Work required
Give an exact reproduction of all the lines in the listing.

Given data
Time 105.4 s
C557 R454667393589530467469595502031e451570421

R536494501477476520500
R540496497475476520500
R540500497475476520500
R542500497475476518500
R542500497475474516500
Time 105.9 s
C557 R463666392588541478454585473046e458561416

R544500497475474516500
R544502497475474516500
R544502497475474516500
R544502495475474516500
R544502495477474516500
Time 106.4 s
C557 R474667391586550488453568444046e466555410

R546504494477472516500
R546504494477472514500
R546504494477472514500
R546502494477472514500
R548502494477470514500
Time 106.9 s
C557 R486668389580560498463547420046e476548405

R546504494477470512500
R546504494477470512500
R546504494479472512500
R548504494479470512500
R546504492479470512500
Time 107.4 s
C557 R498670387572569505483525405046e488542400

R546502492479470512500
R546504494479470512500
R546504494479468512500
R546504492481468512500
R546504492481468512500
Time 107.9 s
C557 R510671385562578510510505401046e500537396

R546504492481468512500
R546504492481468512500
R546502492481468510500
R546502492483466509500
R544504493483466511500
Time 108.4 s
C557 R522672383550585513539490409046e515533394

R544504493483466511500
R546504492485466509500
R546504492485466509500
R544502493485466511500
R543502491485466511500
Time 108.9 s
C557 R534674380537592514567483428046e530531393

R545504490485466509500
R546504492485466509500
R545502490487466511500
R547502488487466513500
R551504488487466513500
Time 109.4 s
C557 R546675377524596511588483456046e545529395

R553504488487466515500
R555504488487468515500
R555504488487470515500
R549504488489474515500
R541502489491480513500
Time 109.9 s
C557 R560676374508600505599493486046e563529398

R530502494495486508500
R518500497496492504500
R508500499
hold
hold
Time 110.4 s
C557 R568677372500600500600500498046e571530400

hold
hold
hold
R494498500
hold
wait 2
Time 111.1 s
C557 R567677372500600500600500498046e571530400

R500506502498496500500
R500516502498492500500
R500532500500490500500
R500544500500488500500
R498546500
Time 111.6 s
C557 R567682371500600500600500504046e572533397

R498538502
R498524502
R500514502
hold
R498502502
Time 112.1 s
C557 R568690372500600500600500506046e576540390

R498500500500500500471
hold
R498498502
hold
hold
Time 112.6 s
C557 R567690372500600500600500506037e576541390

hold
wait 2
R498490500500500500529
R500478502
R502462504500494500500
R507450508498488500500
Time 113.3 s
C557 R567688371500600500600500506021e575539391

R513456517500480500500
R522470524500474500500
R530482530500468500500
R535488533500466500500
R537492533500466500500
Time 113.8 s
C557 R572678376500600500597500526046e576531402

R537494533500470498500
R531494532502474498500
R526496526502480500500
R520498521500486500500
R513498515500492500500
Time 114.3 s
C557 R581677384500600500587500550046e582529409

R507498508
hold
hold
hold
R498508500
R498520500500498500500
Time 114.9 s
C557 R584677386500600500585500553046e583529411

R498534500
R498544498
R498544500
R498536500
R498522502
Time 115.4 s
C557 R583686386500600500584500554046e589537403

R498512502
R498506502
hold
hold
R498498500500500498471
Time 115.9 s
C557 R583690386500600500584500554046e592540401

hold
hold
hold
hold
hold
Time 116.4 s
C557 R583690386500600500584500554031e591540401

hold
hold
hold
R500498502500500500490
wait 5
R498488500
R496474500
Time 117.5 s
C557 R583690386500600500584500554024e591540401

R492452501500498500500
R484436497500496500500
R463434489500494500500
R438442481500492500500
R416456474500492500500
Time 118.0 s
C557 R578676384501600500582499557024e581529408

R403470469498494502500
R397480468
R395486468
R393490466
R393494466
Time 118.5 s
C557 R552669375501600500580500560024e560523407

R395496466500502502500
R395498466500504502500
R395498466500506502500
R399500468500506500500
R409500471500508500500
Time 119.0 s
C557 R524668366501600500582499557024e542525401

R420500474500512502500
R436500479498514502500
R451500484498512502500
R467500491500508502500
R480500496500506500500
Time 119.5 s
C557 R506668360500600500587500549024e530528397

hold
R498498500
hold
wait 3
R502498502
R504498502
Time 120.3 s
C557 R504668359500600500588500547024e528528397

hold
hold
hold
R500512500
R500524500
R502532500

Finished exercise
Time 105.4 s
C557 R454667393589530467469595502031e451570421

R536494501477476520500
R540496497475476520500
R540500497475476520500
R542500497475476518500
R542500497475474516500
Time 105.9 s
C557 R463666392588541478454585473046e458561416

R544500497475474516500
R544502497475474516500
R544502497475474516500
R544502495475474516500
R544502495477474516500
Time 106.4 s
C557 R474667391586550488453568444046e466555410

R546504494477472516500
R546504494477472514500
R546504494477472514500
R546502494477472514500
R548502494477470514500
Time 106.9 s
C557 R486668389580560498463547420046e476548405

R546504494477470512500
R546504494477470512500
R546504494479472512500
R548504494479470512500
R546504492479470512500
Time 107.4 s
C557 R498670387572569505483525405046e488542400

R546502492479470512500
R546504494479470512500
R546504494479468512500
R546504492481468512500
R546504492481468512500
Time 107.9 s
C557 R510671385562578510510505401046e500537396

R546504492481468512500
R546504492481468512500
R546502492481468510500
R546502492483466509500
R544504493483466511500
Time 108.4 s
C557 R522672383550585513539490409046e515533394

R544504493483466511500
R546504492485466509500
R546504492485466509500
R544502493485466511500
R543502491485466511500
Time 108.9 s
C557 R534674380537592514567483428046e530531393

R545504490485466509500
R546504492485466509500
R545502490487466511500
R547502488487466513500
R551504488487466513500
Time 109.4 s
C557 R546675377524596511588483456046e545529395

R553504488487466515500
R555504488487468515500
R555504488487470515500
R549504488489474515500
R541502489491480513500
Time 109.9 s
C557 R560676374508600505599493486046e563529398

R530502494495486508500
R518500497496492504500
R508500499
hold
hold
Time 110.4 s
C557 R568677372500600500600500498046e571530400

hold
hold
hold
R494498500
hold
wait 2
Time 111.1 s
C557 R567677372500600500600500498046e571530400

R500506502498496500500
R500516502498492500500
R500532500500490500500
R500544500500488500500
R498546500
Time 111.6 s
C557 R567682371500600500600500504046e572533397

R498538502
R498524502
R500514502
hold
R498502502
Time 112.1 s
C557 R568690372500600500600500506046e576540390

R498500500500500500471
hold
R498498502
hold
hold
Time 112.6 s
C557 R567690372500600500600500506037e576541390

hold
wait 2
R498490500500500500529
R500478502
R502462504500494500500
R507450508498488500500
Time 113.3 s
C557 R567688371500600500600500506021e575539391

R513456517500480500500
R522470524500474500500
R530482530500468500500
R535488533500466500500
R537492533500466500500
Time 113.8 s
C557 R572678376500600500597500526046e576531402

R537494533500470498500
R531494532502474498500
R526496526502480500500
R520498521500486500500
R513498515500492500500
Time 114.3 s
C557 R581677384500600500587500550046e582529409

R507498508
hold
hold
hold
R498508500
R498520500500498500500
Time 114.9 s
C557 R584677386500600500585500553046e583529411

R498534500
R498544498
R498544500
R498536500
R498522502
Time 115.4 s
C557 R583686386500600500584500554046e589537403

R498512502
R498506502
hold
hold
R498498500500500498471
Time 115.9 s
C557 R583690386500600500584500554046e592540401

hold
hold
hold
hold
hold
Time 116.4 s
C557 R583690386500600500584500554031e591540401

hold
hold
hold
R500498502500500500490
wait 5
R498488500
R496474500
Time 117.5 s
C557 R583690386500600500584500554024e591540401

R492452501500498500500
R484436497500496500500
R463434489500494500500
R438442481500492500500
R416456474500492500500
Time 118.0 s
C557 R578676384501600500582499557024e581529408

R403470469498494502500
R397480468
R395486468
R393490466
R393494466
Time 118.5 s
C557 R552669375501600500580500560024e560523407

R395496466500502502500
R395498466500504502500
R395498466500506502500
R399500468500506500500
R409500471500508500500
Time 119.0 s
C557 R524668366501600500582499557024e542525401

R420500474500512502500
R436500479498514502500
R451500484498512502500
R467500491500508502500
R480500496500506500500
Time 119.5 s
C557 R506668360500600500587500549024e530528397

hold
R498498500
hold
wait 3
R502498502
R504498502
Time 120.3 s
C557 R504668359500600500588500547024e528528397

hold
hold
hold
R500512500
R500524500
R502532500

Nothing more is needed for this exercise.